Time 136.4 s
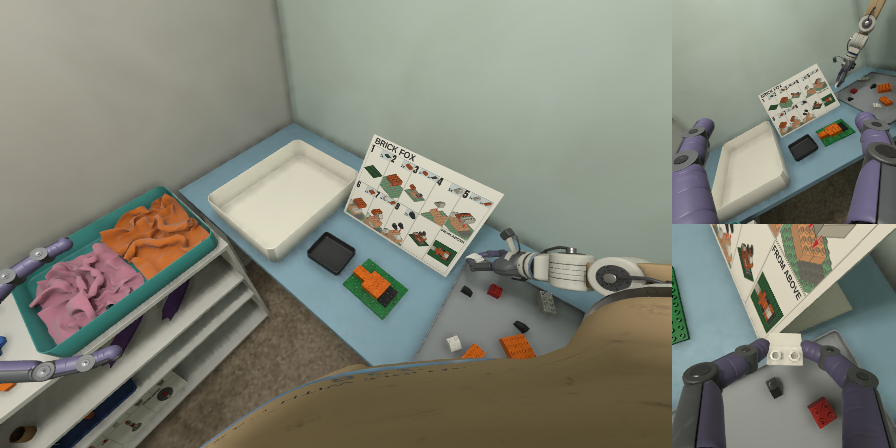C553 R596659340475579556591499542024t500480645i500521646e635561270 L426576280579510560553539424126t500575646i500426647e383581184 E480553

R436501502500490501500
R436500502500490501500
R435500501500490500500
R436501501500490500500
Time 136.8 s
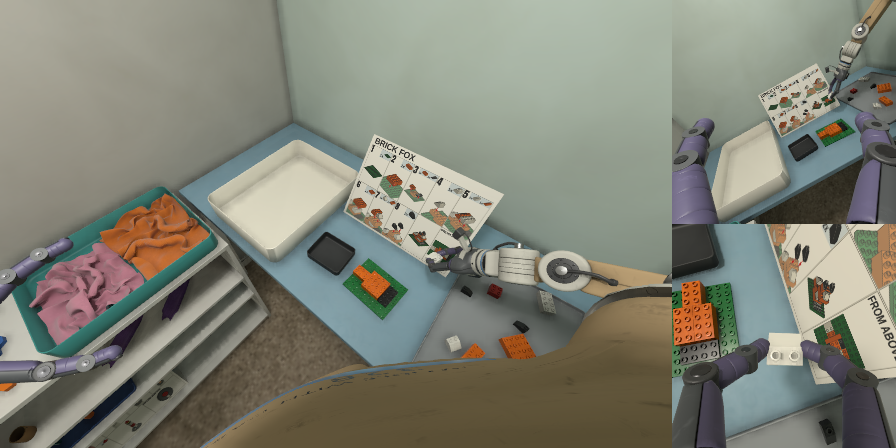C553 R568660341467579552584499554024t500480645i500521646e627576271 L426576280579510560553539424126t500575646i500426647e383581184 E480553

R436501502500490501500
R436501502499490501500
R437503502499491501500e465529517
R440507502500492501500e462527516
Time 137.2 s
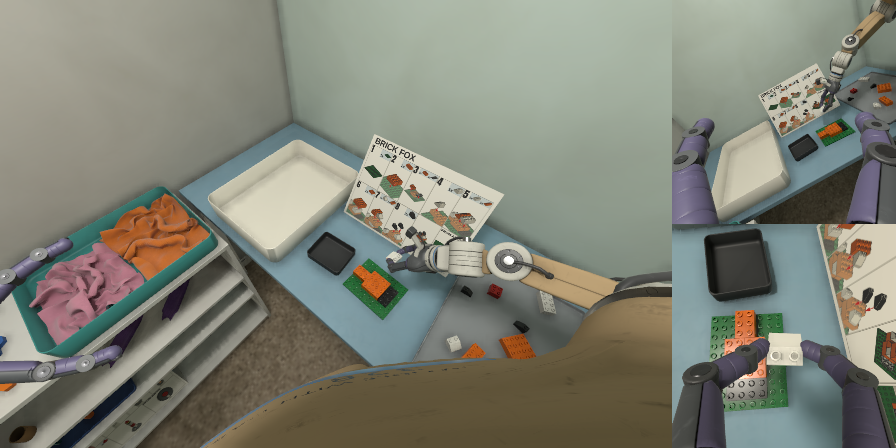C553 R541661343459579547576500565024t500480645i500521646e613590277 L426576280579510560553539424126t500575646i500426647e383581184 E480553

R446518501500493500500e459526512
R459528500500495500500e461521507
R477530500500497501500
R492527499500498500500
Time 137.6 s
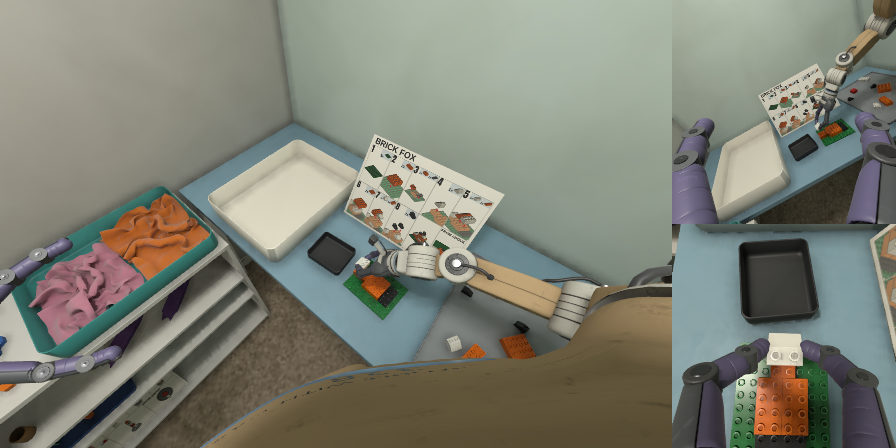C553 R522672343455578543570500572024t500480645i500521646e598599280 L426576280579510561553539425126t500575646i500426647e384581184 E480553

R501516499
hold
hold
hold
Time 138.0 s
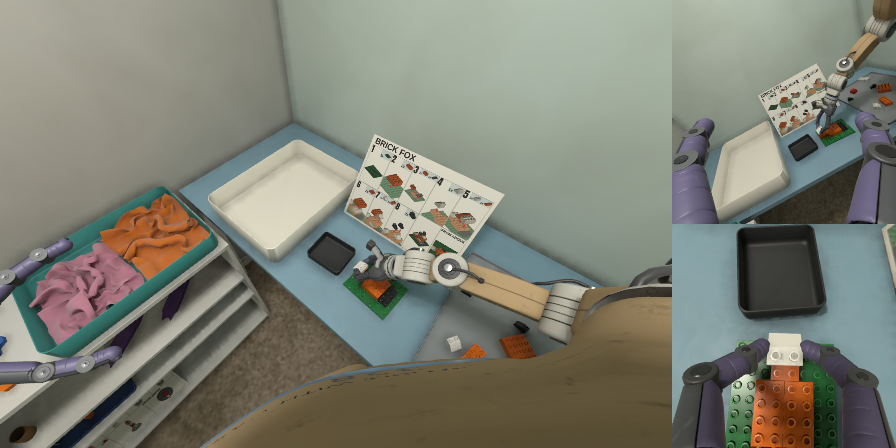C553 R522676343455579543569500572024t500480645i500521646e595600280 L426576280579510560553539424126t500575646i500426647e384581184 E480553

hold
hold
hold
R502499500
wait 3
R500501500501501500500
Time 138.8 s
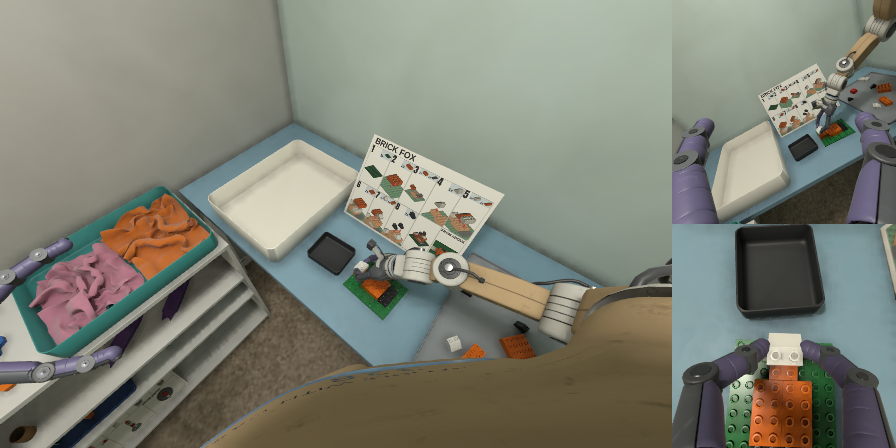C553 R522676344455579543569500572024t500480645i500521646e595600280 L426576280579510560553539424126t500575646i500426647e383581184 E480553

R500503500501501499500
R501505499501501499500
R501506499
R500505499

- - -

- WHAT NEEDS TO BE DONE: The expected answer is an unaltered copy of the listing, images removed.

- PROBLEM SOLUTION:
Time 136.4 s
C553 R596659340475579556591499542024t500480645i500521646e635561270 L426576280579510560553539424126t500575646i500426647e383581184 E480553

R436501502500490501500
R436500502500490501500
R435500501500490500500
R436501501500490500500
Time 136.8 s
C553 R568660341467579552584499554024t500480645i500521646e627576271 L426576280579510560553539424126t500575646i500426647e383581184 E480553

R436501502500490501500
R436501502499490501500
R437503502499491501500e465529517
R440507502500492501500e462527516
Time 137.2 s
C553 R541661343459579547576500565024t500480645i500521646e613590277 L426576280579510560553539424126t500575646i500426647e383581184 E480553

R446518501500493500500e459526512
R459528500500495500500e461521507
R477530500500497501500
R492527499500498500500
Time 137.6 s
C553 R522672343455578543570500572024t500480645i500521646e598599280 L426576280579510561553539425126t500575646i500426647e384581184 E480553

R501516499
hold
hold
hold
Time 138.0 s
C553 R522676343455579543569500572024t500480645i500521646e595600280 L426576280579510560553539424126t500575646i500426647e384581184 E480553

hold
hold
hold
R502499500
wait 3
R500501500501501500500
Time 138.8 s
C553 R522676344455579543569500572024t500480645i500521646e595600280 L426576280579510560553539424126t500575646i500426647e383581184 E480553

R500503500501501499500
R501505499501501499500
R501506499
R500505499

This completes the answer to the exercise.